Joel Embiid, a 7-foot question mark, had a near-career ending foot injury when they selected him in the 2014 NBA draft. Their only hope was ruled out for back-to-back seasons. To assuage fan concern while the team sucked, the 76ers pleaded with Philadelphia to “Trust the Process.”
The phrase spawned a cult of fans who watched their team lose on purpose.
The Process was a narrative arc of redemption that I needed. The concept that one of the most storied, winningest teams could could eat shit for years in the hopes of glory resonated with a directionless, confused Teenage Mike.
While the Sixers were losing, I was, too. I was suspended from high school during my sophomore year on account of a whacky breaking-and-entering-with-intent-of-theft misunderstanding. (Who hasn’t been there?) I was caught smoking and drinking and was reprimanded in suit. My application to a hippie-dippie liberal arts school on the Florida Gulf Coast was deferred.
All (relatively) normal teenage rebellions that at the time seemed apocalyptic.
Watching the Sixers, another ostensibly directionless entity, gave me faith in my decisions. The team broke the record for most losses in modern NBA history, but their players preached patience. The Process mindset helped me through some difficult times.
“Sure, things suck now,” the Sixers seemed to say. “But we’ll both be better for it in the end.”
Flicking on dreadful games of basketball aided me in feeling hopeful for the future rather than anxious. If the 7-foot, injured Cameroonian dude who they drafted was determined to make his dreams come true, why couldn’t I?
Indeed, my patience was rewarded.
I graduated in 2015 within inches of seizing Valedictorian honors, and gave an impromptu speech to a crowded Quaker Meeting House full of my friends and family before graduation. Eckerd un-deferred me, coming back to offer a surprise scholarship, and so I packed things up and moved a thousand miles away to major in “Undecided” — the academic equivalent of the Process.

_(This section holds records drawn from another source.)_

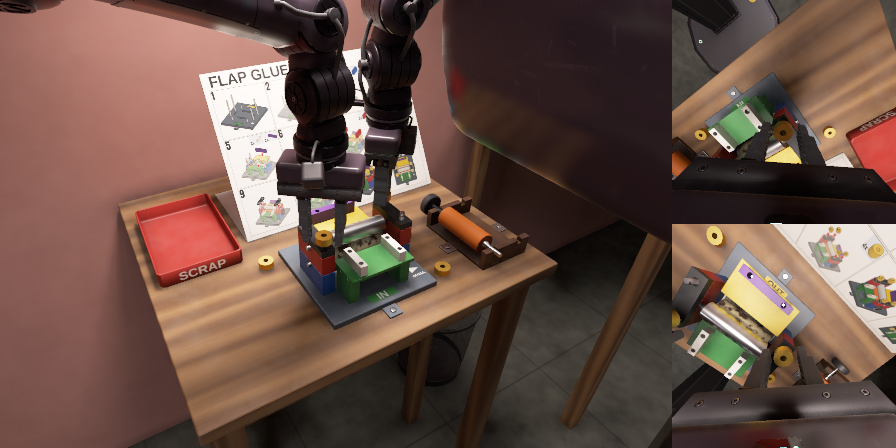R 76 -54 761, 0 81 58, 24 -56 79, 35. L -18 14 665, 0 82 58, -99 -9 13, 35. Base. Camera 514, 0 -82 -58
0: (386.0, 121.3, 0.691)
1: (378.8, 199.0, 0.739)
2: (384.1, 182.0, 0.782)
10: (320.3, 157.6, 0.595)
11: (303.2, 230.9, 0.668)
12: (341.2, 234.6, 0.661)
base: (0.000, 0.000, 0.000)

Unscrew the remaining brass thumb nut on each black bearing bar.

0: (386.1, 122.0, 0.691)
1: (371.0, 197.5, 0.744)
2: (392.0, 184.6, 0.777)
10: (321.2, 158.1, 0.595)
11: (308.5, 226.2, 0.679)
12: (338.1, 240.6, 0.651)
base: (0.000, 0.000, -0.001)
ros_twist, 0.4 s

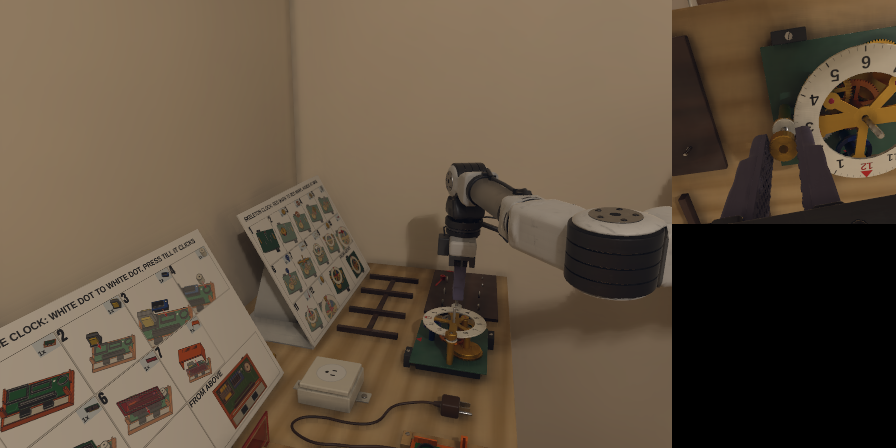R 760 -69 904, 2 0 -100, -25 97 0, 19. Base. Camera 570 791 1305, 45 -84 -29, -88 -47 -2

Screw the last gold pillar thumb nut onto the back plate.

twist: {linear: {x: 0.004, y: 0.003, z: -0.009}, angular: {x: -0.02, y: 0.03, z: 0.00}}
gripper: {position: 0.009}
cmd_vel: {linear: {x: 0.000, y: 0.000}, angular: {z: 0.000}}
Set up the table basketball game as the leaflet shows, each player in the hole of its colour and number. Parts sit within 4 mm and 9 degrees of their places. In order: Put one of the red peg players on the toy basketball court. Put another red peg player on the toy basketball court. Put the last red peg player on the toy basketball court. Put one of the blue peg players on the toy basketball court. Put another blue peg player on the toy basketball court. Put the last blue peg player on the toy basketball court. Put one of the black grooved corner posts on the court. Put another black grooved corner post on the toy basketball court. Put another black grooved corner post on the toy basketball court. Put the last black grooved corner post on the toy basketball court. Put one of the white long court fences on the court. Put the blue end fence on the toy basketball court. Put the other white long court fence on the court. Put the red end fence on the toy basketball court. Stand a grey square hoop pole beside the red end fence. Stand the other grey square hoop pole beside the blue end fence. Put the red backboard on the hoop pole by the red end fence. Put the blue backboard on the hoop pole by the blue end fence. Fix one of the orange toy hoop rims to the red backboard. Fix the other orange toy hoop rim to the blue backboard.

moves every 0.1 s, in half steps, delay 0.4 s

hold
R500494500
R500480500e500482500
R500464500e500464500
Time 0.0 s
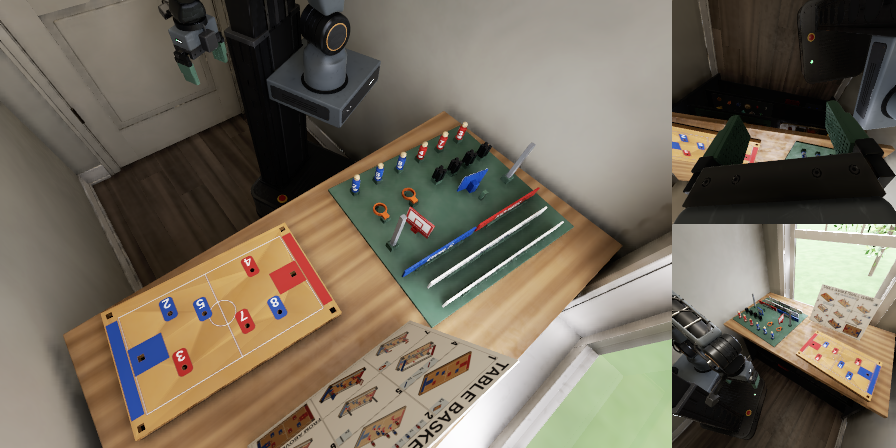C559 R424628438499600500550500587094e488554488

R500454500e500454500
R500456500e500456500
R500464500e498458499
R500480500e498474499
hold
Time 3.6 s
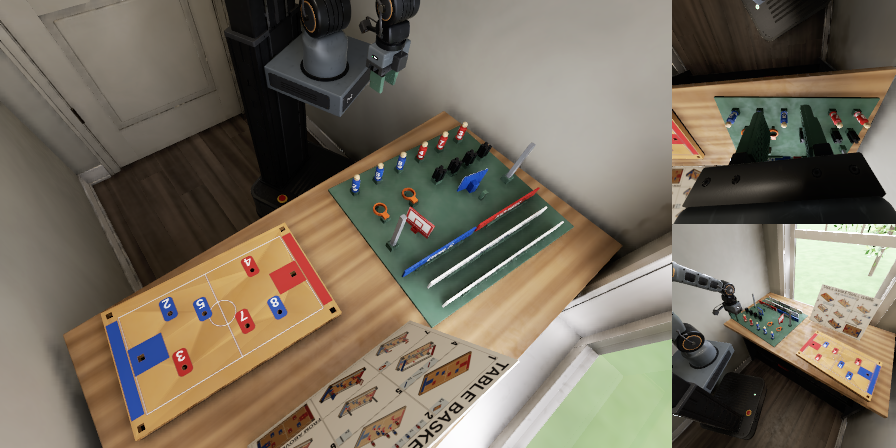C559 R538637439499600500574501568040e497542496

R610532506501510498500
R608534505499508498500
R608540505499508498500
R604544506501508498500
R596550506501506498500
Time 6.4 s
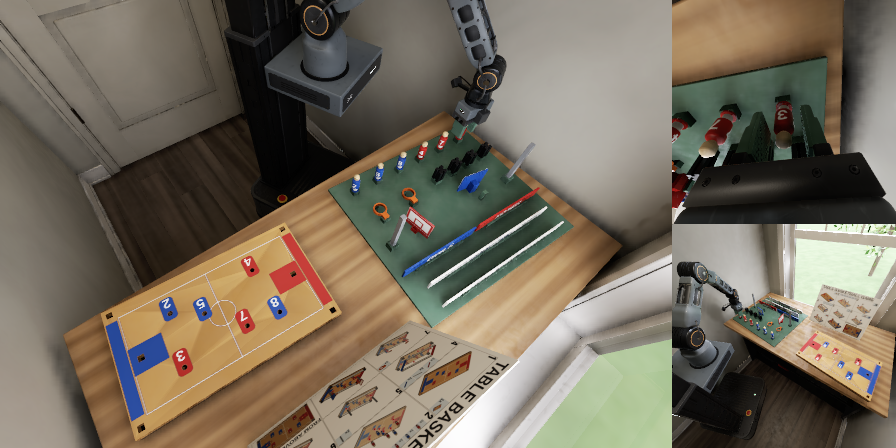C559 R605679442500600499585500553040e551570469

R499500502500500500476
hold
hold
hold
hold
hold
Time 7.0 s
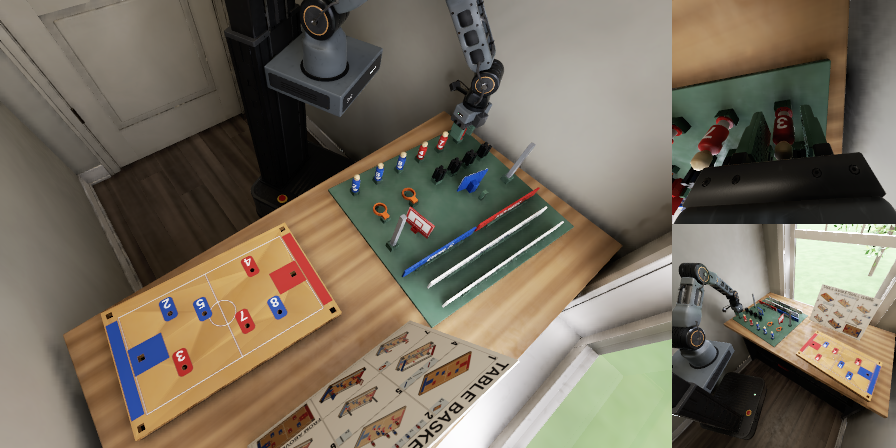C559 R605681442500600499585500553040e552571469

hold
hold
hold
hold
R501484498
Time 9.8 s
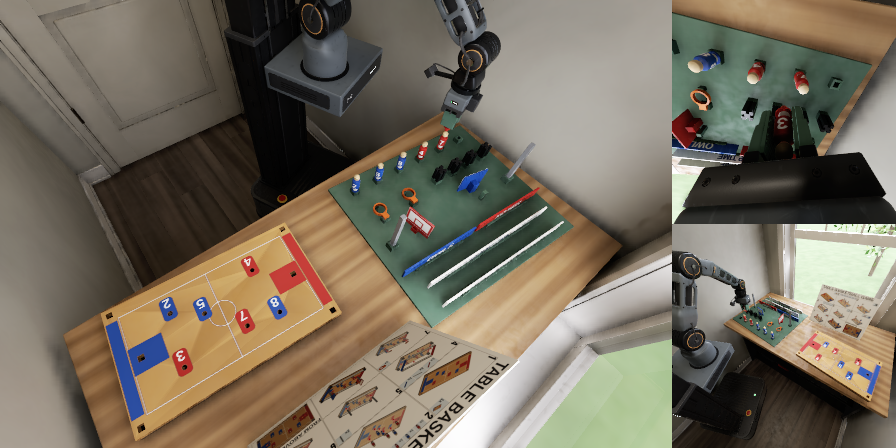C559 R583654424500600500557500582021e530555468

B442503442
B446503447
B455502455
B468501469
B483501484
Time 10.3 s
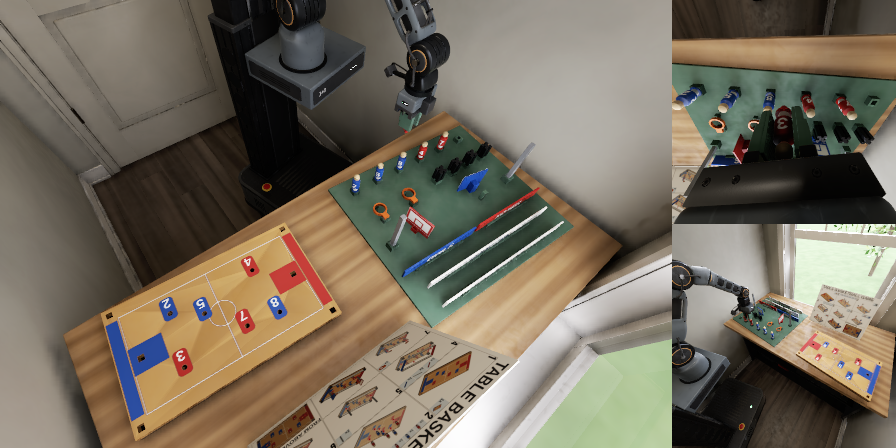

Though things began well, hurdles came often. My freshman-year roommate was expelled, leaving me with refugee status in 2016. By the time my sophomore year hit, two childhood pets died, I failed Spanish 201, had been punished for drinking (again), all while living with a former ROTC introvert six years my senior whose room I’d been assigned to.
Within a four-month span, I went from studying on the beach to an outcast in my own dorm, depressed, and questioning this Process. The thought of transferring out from Eckerd and back to Pennsylvania occurred often.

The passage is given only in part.